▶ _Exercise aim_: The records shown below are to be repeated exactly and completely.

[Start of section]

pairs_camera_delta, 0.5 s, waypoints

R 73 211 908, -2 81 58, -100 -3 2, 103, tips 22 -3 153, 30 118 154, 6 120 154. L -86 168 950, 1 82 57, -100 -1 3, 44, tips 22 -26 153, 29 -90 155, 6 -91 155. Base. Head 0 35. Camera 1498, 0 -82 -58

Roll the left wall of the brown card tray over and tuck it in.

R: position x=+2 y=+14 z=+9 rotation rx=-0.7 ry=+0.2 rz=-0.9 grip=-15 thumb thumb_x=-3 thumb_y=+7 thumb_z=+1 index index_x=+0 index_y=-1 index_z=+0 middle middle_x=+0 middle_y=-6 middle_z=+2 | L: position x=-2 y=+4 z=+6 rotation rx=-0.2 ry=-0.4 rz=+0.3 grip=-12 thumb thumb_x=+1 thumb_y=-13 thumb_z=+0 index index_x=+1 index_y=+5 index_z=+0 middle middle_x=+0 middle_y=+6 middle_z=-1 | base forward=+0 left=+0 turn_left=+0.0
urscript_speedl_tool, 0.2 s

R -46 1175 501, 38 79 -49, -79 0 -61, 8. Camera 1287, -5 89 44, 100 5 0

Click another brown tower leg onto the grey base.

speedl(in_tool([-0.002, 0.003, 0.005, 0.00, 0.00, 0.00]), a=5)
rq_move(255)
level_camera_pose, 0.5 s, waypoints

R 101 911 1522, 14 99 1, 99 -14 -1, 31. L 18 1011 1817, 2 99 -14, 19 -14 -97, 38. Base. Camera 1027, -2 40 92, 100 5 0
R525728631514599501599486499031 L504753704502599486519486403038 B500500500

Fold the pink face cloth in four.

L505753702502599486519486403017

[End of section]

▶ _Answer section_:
pairs_camera_delta, 0.5 s, waypoints

R 73 211 908, -2 81 58, -100 -3 2, 103, tips 22 -3 153, 30 118 154, 6 120 154. L -86 168 950, 1 82 57, -100 -1 3, 44, tips 22 -26 153, 29 -90 155, 6 -91 155. Base. Head 0 35. Camera 1498, 0 -82 -58

Roll the left wall of the brown card tray over and tuck it in.

R: position x=+2 y=+14 z=+9 rotation rx=-0.7 ry=+0.2 rz=-0.9 grip=-15 thumb thumb_x=-3 thumb_y=+7 thumb_z=+1 index index_x=+0 index_y=-1 index_z=+0 middle middle_x=+0 middle_y=-6 middle_z=+2 | L: position x=-2 y=+4 z=+6 rotation rx=-0.2 ry=-0.4 rz=+0.3 grip=-12 thumb thumb_x=+1 thumb_y=-13 thumb_z=+0 index index_x=+1 index_y=+5 index_z=+0 middle middle_x=+0 middle_y=+6 middle_z=-1 | base forward=+0 left=+0 turn_left=+0.0
urscript_speedl_tool, 0.2 s

R -46 1175 501, 38 79 -49, -79 0 -61, 8. Camera 1287, -5 89 44, 100 5 0

Click another brown tower leg onto the grey base.

speedl(in_tool([-0.002, 0.003, 0.005, 0.00, 0.00, 0.00]), a=5)
rq_move(255)
level_camera_pose, 0.5 s, waypoints

R 101 911 1522, 14 99 1, 99 -14 -1, 31. L 18 1011 1817, 2 99 -14, 19 -14 -97, 38. Base. Camera 1027, -2 40 92, 100 5 0
R525728631514599501599486499031 L504753704502599486519486403038 B500500500

Fold the pink face cloth in four.

L505753702502599486519486403017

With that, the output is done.